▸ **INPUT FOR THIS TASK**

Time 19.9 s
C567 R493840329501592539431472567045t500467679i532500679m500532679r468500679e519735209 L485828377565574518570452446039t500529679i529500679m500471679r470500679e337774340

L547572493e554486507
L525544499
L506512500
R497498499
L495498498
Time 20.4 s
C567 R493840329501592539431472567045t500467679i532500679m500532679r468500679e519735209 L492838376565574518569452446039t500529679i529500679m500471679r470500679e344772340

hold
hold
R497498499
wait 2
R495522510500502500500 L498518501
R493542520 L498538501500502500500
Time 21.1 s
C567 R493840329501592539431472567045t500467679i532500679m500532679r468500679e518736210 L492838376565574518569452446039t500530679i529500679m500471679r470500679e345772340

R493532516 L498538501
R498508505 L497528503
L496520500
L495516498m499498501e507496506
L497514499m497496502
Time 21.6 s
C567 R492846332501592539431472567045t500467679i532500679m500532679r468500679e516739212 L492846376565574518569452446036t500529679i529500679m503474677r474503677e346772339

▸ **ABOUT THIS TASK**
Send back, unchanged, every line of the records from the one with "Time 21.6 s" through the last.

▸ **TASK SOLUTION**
Time 21.6 s
C567 R492846332501592539431472567045t500467679i532500679m500532679r468500679e516739212 L492846376565574518569452446036t500529679i529500679m503474677r474503677e346772339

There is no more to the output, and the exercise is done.